The valve needs to be operated frequently, so it should be installed in a location where it is easily accessible. When installing, pay attention to the direction of the medium and the direction of the arrow marked on the valve body.
The sources of deposits in the choke valve are complex, but can be grouped into the following categories:
(1) Mechanical impurities in the oil or colloid, asphalt, carbon slag and other dirt precipitated by oxidation accumulate in the throttling gap.
(2) Due to the aging of the oil or the generation of charged polarized molecules after being squeezed, and there is a potential difference on the metal surface of the choke valve gap, the polarized molecules are adsorbed to the surface of the gap to form a firm boundary adsorption layer. The thickness is generally 5 to 8 microns, which affects the size of the throttling gap.

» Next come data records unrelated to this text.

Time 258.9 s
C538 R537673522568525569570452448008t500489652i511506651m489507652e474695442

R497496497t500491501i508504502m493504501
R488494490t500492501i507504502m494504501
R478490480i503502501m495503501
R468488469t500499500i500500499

When the above accumulation and adsorbate grow to a certain thickness, they will be washed away by the liquid flow, and then reattached to the valve port. This cycle is repeated, forming a pulsation of the flow.
(3) When the pressure difference of the valve port is large, due to the high temperature of the choke valve port, the degree of liquid extrusion is enhanced, and the metal surface is more susceptible to friction to form a potential difference, so it is easy to cause blockage when the pressure difference is large.
(4) The source of PCV exhaust gas: The combustible gas mixture in the combustion chamber enters the crankcase through the piston gap and is mixed with the oil vapor.
To avoid dilution and contamination of the oil, the gas mixture is drawn into the intake port by a positive crankcase ventilation system (PCV) for secondary combustion. After this part of the exhaust gas enters the intake port, it will condense to form a liquid state due to the decrease in temperature, and the "unstable components" in it will be oxidized and condensed at high temperature, forming grease on the surface of the choke valve and adhering to it.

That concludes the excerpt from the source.